TREATING THE DYNAMICS OF HIV-ASSOCIATED NON-HODGKIN LYMPHOMA: A MULTIFACTORIAL NURSING APPROACH. Keli Elizabeth Gaines, RN, BSN, and Mikaela Olsen, RN, MS, OCN®, Sidney Kimmel Comprehensive Cancer Center at Johns Hopkins Hospital, Baltimore, MD.

As the life expectancy of patients with HIV is prolonged, the incidence of noninfectious diseases such as B-cell lymphoma has risen dramatically. AIDS-related lymphomas are currently the cause of death for up to 20% of patients with HIV. Although the prognosis is generally poorer than for those patients with similar cancers who have not been diagnosed with HIV, survival has improved significantly with the introduction of highly active antiretroviral therapy (HAART).

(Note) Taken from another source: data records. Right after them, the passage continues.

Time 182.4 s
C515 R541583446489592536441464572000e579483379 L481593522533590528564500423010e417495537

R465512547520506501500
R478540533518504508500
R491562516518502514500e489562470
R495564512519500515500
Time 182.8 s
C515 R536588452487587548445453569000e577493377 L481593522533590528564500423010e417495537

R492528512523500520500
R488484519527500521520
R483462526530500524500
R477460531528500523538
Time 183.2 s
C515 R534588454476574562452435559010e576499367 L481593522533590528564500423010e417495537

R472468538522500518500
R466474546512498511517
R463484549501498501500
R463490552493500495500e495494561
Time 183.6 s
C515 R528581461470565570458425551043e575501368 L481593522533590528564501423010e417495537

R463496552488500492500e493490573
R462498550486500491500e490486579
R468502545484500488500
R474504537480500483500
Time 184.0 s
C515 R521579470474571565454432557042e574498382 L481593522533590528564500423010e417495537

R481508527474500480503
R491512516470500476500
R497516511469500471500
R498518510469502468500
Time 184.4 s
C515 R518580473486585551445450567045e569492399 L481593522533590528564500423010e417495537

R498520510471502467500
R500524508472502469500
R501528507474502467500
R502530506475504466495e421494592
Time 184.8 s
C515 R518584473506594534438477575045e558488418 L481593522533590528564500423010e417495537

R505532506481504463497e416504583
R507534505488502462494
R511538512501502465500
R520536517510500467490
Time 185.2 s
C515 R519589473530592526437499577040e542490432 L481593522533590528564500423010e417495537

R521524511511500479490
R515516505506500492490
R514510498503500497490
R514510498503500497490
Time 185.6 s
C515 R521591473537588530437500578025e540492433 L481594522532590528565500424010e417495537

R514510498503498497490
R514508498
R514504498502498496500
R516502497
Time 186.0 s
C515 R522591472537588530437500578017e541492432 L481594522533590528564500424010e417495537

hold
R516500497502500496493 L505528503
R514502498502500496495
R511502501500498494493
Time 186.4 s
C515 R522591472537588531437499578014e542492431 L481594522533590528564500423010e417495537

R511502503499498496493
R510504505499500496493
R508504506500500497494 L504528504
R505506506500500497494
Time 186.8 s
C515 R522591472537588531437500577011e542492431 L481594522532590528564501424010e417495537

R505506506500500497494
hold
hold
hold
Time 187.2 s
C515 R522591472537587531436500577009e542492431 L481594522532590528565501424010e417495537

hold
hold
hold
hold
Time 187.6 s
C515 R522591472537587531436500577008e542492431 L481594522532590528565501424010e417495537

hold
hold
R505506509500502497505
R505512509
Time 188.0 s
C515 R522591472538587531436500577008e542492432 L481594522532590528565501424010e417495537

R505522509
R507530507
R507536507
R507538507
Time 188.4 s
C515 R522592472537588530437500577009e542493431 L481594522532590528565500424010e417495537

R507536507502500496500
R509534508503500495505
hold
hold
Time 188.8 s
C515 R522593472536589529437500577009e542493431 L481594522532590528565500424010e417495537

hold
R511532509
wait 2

In HIV patients in which the CD4 cell count declines to <200/mm, a noninfectious complication, such as non-Hodgkin lymphoma, becomes more prevalent. Specific factors have been determined to be associated with shorter survival rates specific to HIV-associated B-cell non-Hodgkin lymphoma. Clinical factors such as CD4 cell count, disease staging, Karnofsky scores </= 70%, and elevated lactic dehydrogenase (LDH), determine which specific biotherapy and or chemotherapy agents are prescribed for this patient population. The treatment, toxicity management, and nursing care of these patients are unique. Oncology nurses must understand the correlation of CD4 cell counts in direct relation to disease progression, disease staging, Karnofsky scores, and elevated LDH. Clinical challenges such as severe myelopsuppression, opportunistic infections, HAART administration, drug interactions, tumor lysis syndrome, and CNS involvement are often present in this patient population.

The clinical presentation of HIV-associated non-Hodgkin lymphoma, current treatment regimens, HAART, and associated toxicities will be reviewed in this presentation. In addition, specific nursing assessment criteria and related interventions will be detailed in order to prepare a nursing plan of care for the management of this emerging subset of non-Hodgkin lymphoma patients.

An increased understanding of this patient population and their specific care needs will enhance symptom management goals, assist with early identification and intervention of patient symptoms, and thus improve quality of life.

To ensure excellence in patient care and symptom management, providers caring for this specific population of non-Hodgkin lymphoma patients must be knowledgeable and receive frequent updates regarding changes in this field. This presentation will be published in order to update oncology nurses in this field.